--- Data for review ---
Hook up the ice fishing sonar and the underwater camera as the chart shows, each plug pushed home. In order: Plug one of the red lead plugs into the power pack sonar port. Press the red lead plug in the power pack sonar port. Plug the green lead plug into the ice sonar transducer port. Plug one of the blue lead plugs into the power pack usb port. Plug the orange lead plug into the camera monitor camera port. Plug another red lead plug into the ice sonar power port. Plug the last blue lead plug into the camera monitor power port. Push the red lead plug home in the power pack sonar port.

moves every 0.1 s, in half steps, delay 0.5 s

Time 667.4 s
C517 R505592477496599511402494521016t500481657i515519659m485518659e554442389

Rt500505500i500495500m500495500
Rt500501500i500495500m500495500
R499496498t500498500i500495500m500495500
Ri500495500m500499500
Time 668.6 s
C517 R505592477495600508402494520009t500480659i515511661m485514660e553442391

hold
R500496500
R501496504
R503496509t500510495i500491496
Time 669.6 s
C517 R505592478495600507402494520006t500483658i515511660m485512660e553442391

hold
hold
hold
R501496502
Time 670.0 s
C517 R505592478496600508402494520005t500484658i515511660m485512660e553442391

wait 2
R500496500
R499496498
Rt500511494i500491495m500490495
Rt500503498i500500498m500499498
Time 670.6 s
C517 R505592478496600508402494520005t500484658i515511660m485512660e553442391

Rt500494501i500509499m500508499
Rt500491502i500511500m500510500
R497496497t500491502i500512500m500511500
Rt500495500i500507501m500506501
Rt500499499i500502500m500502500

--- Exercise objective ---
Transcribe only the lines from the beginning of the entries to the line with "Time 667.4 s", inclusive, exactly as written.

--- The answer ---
Hook up the ice fishing sonar and the underwater camera as the chart shows, each plug pushed home. In order: Plug one of the red lead plugs into the power pack sonar port. Press the red lead plug in the power pack sonar port. Plug the green lead plug into the ice sonar transducer port. Plug one of the blue lead plugs into the power pack usb port. Plug the orange lead plug into the camera monitor camera port. Plug another red lead plug into the ice sonar power port. Plug the last blue lead plug into the camera monitor power port. Push the red lead plug home in the power pack sonar port.

moves every 0.1 s, in half steps, delay 0.5 s

Time 667.4 s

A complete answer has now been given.